VENEZIA 67 – “Gorbaciof”, di Stefano Incerti (Fuori Concorso)
Gorbaciof è la storia di uno scontroso contabile del carcere, un giocatore d’azzardo che appartiene ad una Napoli oscura e sotterranea, la stessa città che diventa simbiotica con tanto cinema partenopeo. Il film di Stefano Incerti, nel Fuori concorso, vive di Napoli e di Toni Servillo che concede tutto se stesso, esautorando i toni recitativi e massimalizzando la mimica del corpo che colma e illumina la quotidianità routinaria del suo personaggio
È l’evidente voglia rossa sulla fronte a segnare Pacileo con il nomignolo di Gorbaciof: Lui è un giocatore d’azzardo, un animale solitario che divide la vita tra il poker e il lavoro di contabile dentro il carcere.
Stefano Incerti con Gorbaciof firma la sua settima regia cinematografica e il film trova spazio nel Fuori concorso del Lido.

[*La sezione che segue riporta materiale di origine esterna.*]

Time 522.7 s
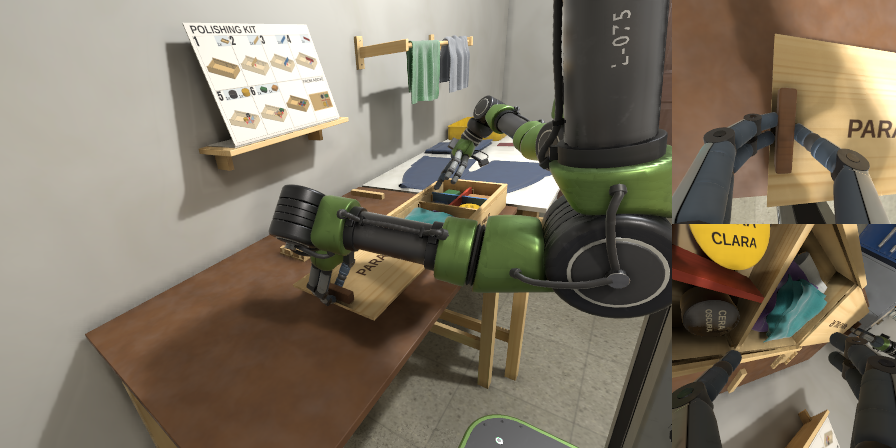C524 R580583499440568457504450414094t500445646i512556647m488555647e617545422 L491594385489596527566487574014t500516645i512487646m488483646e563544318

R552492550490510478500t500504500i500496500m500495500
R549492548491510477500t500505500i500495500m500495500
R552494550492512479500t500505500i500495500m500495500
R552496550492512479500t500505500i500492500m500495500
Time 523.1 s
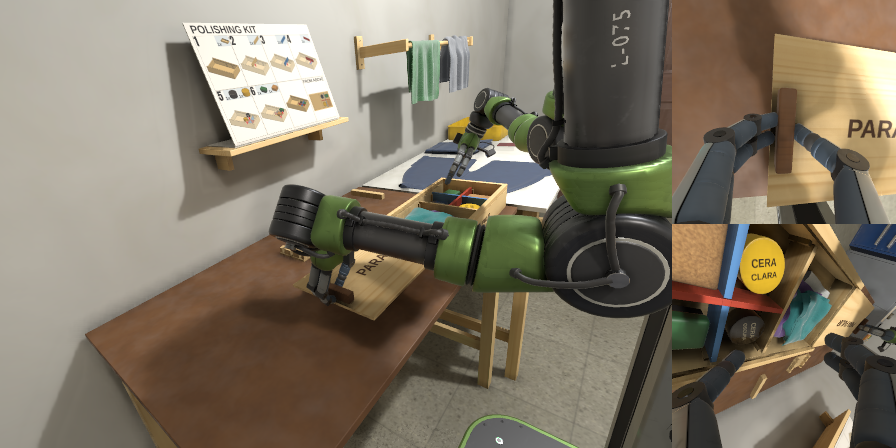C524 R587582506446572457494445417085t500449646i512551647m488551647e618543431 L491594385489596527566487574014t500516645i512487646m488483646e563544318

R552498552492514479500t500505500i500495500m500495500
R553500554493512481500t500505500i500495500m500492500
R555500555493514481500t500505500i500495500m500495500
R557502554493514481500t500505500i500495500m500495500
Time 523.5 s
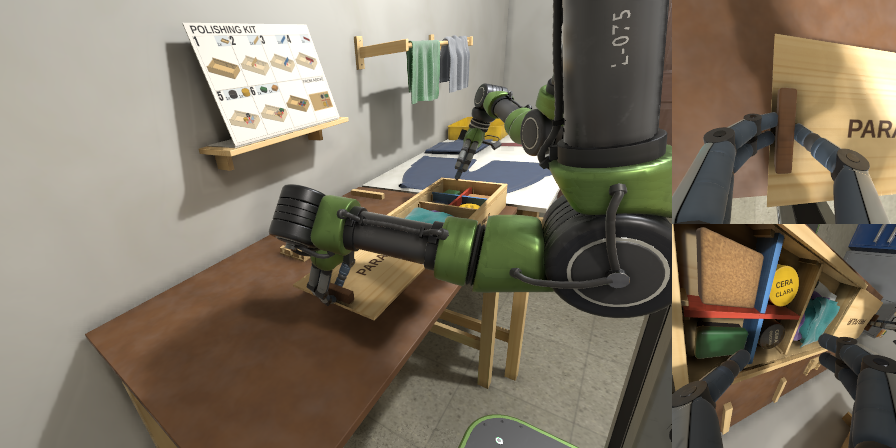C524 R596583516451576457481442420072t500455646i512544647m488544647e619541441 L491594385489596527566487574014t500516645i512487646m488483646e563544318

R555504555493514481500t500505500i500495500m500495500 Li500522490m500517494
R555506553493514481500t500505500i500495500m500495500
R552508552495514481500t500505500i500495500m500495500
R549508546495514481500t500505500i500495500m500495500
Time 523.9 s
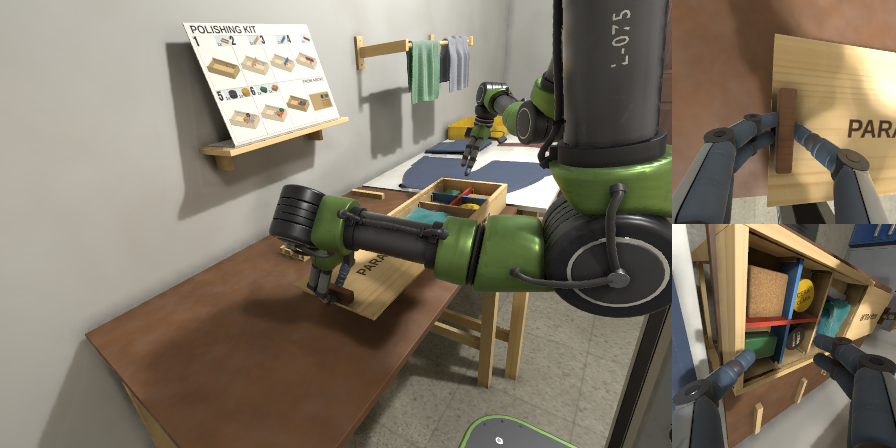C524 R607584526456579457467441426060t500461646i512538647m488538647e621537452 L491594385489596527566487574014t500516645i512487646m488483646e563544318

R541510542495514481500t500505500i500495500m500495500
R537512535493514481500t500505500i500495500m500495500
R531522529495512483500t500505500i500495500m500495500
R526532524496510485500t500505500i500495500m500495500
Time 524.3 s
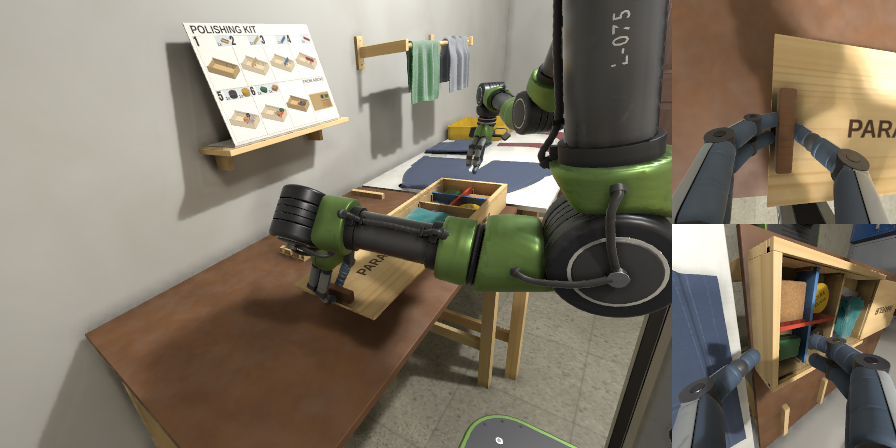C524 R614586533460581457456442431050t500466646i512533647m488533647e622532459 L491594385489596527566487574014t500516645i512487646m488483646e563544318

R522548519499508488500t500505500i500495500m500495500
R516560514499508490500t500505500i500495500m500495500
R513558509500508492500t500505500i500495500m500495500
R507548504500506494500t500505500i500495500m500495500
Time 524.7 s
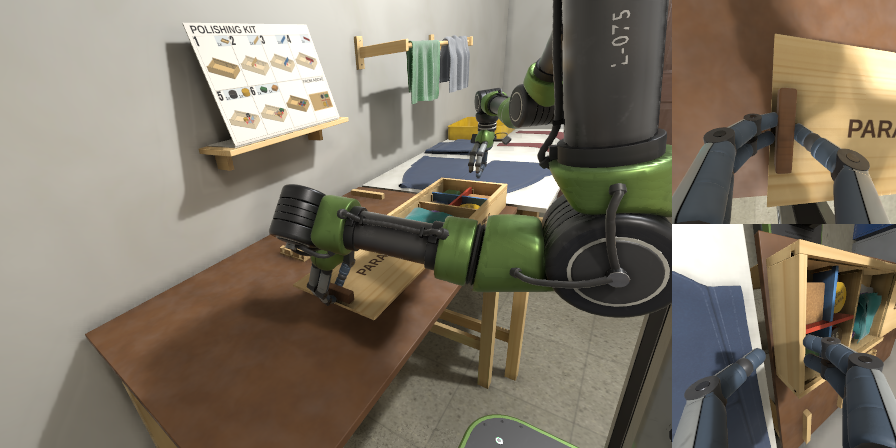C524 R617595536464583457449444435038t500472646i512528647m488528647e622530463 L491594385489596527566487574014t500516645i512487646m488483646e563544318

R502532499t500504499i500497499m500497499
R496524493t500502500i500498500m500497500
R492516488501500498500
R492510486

La sceneggiatura, dello stesso Incerti e di Diego De Silva, ha letteralmente cucito addosso a Toni Servillo questo film, tanto da non poterlo immaginare senza di lui. L’attore napoletano domina la scena e la assorbe completamente tanto da rischiarne una cannibalizzazione quanto mai e assolutamente involontaria. Lo scontroso contabile del carcere è un personaggio che appartiene aduna Napoli oscura e sotterranea, così come sotterranea è la sua vita consumata tra casa, carcere e il retro di un ristorante cinese dove tra una partita di poker e l’altra che lo porterà alla rovina, Pacileo troverà l’amore della giovane figlia dell’indebitato proprietario.

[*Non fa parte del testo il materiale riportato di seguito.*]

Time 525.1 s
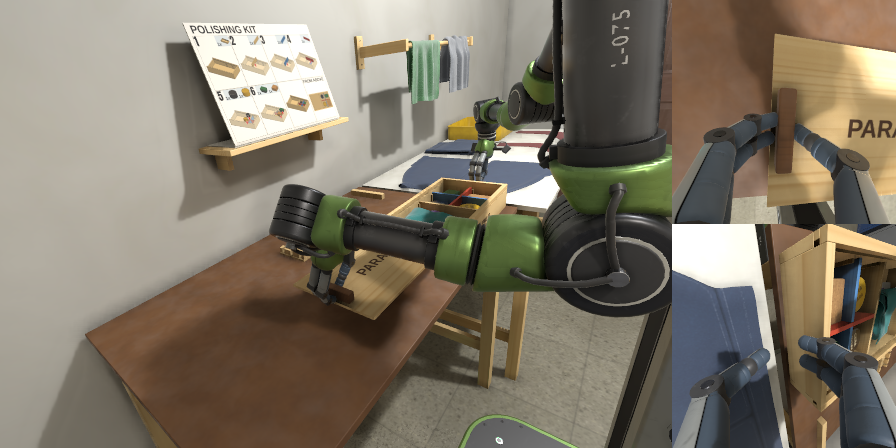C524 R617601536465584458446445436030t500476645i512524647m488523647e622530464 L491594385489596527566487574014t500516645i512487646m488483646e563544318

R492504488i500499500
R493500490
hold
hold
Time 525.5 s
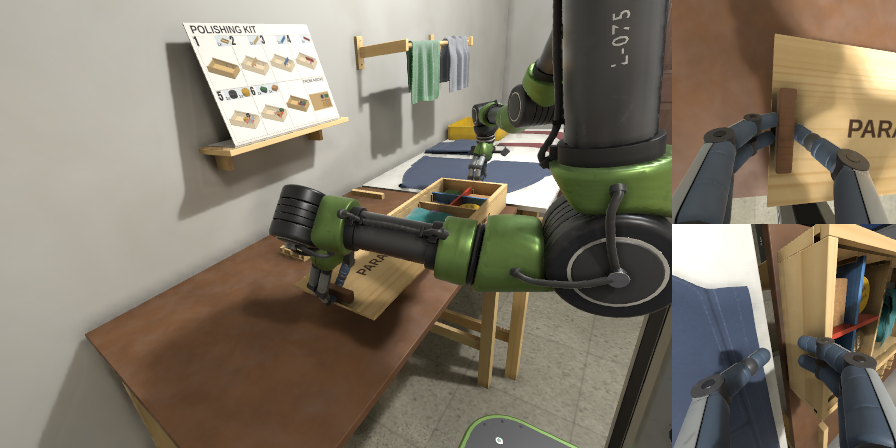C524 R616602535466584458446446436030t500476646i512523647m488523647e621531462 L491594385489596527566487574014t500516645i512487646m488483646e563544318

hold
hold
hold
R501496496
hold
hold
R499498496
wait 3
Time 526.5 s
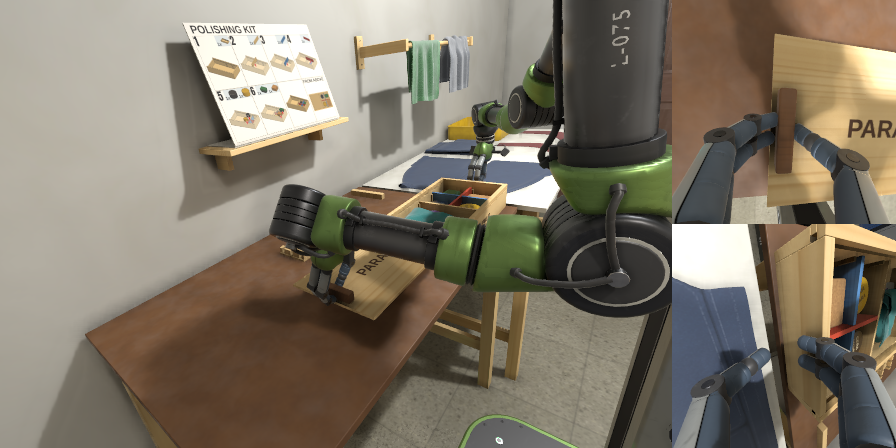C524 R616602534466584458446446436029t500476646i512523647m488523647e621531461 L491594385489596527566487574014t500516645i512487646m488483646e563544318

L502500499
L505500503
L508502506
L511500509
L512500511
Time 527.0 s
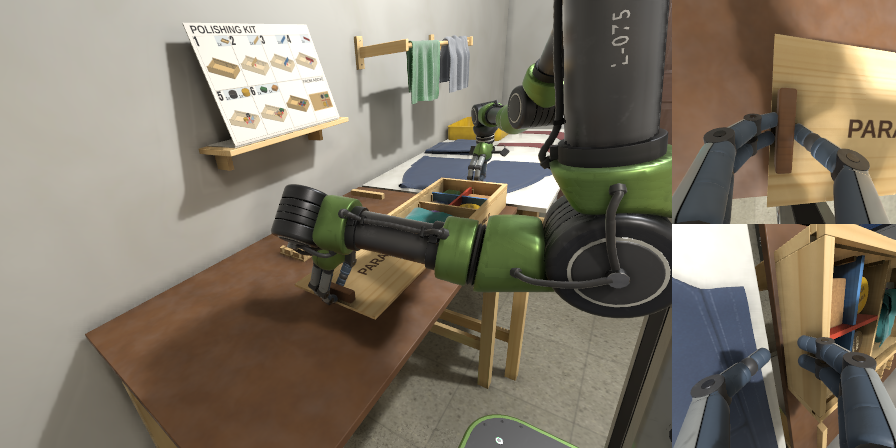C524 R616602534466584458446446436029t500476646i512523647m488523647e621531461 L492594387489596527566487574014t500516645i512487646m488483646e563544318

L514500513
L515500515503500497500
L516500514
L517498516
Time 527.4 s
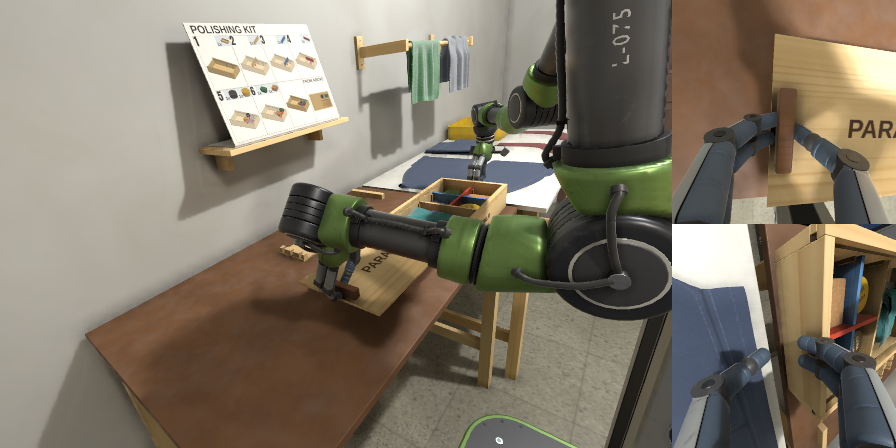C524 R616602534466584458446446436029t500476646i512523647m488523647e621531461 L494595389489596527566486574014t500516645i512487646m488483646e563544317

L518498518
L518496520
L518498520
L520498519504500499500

Anche Gorbaciof, come tanto altro cinema napoletano di questi anni (Capuano, Martone …) sembra vivere in simbiosi con la città. Non si tratta di conferire alla città quella dignità narrativa che ne costituisca elemento di rilievo, ma, con un compito più arduo, lavorare affinché, all’interno del testo filmico, ne venga acquisito l’afflato che diventi componente essenziale e strutturalmente inserito nell’elaborazione della scrittura e della visione. È una evidente imprescindibile necessità di raccontare i volti e le storie dei propri personaggi, ma anche il senso e il respiro della città dentro la quale scorre la propria vita.

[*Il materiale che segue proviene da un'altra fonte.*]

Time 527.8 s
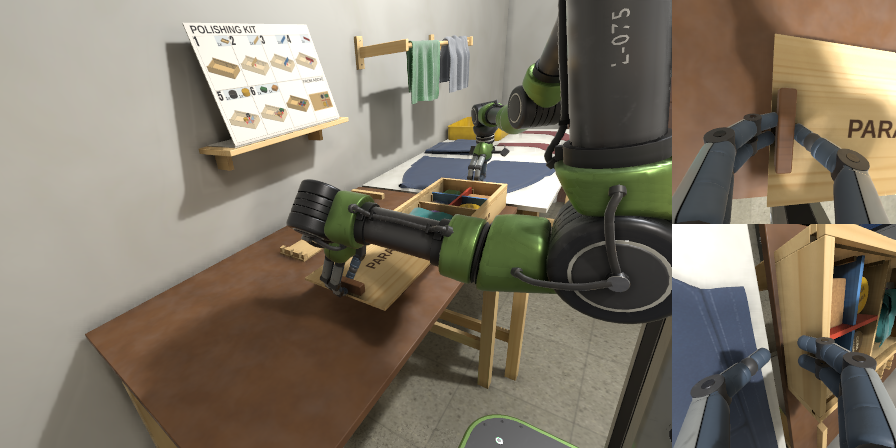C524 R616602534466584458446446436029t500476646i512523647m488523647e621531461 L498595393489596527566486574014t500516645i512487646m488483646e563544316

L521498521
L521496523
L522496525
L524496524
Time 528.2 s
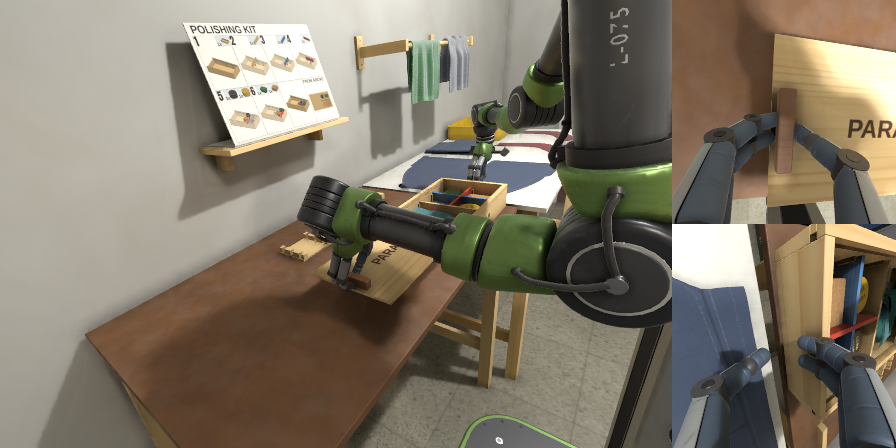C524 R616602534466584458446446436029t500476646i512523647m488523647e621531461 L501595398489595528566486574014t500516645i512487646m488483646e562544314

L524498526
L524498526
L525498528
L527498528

Napoli e Toni Servillo sono quindi al centro di questo film che senza pretendere di fare analisi sociologiche, riesce a portarci in quella zona grigia della metropoli, luogo di incubazione del crimine e terreno di coltura per le anime dannate come quella di Pacileo – Gorbaciof. Servillo concede tutto se stesso, senza risparmiarsi, esautora i toni recitativi e massimalizza la mimica del corpo che sostituisce le parole in un film “avaro” di dialoghi e a volte necessariamente silenzioso. I gesti di Servillo colmano e illuminano la quotidianità routinaria del suo personaggio, lo sguardo prima di aprire la cassaforte del carcere, il quotidiano conteggio del denaro, se da un lato rimuovono qualsiasi possibilità di mutamento nella vita di Pacileo, dall’altra sostituiscono ogni ulteriore indagine psicologica che possa essere affidata alla parola.
Un lavoro sul personaggio di notevole spessore che non può andare oltre senza rischiare di eccedere, senza rischiare di trasformare la maschera tragica di una Napoli dolente in una reiterazione e riproposizione di luoghi, parole e volti comuni, in cui la dimensione tragica potrebbe scomparire perduta in uno sterile “napoletanismo” senza spessore. Gorbaciof può quindi costituire un punto di arrivo e, più felicemente, il punto dal quale ripartire per una nuova ricerca che tesaurizzi il passato nella prospettiva futura.
Incerti conferma la sua mano felice, che era stata apprezzata in Il verificatore e nei suoi film successivi, e firmando un’opera che si tiene lontana da ogni facile sociologismo e scontato realismo, dal suo punto di osservazione ci suggerisce una Napoli in cui le storie di malavita possono finire come nel tarantiniano Pulp fiction e quelle d’amore diventare eterne come nel depalmiano Carlito’s Way.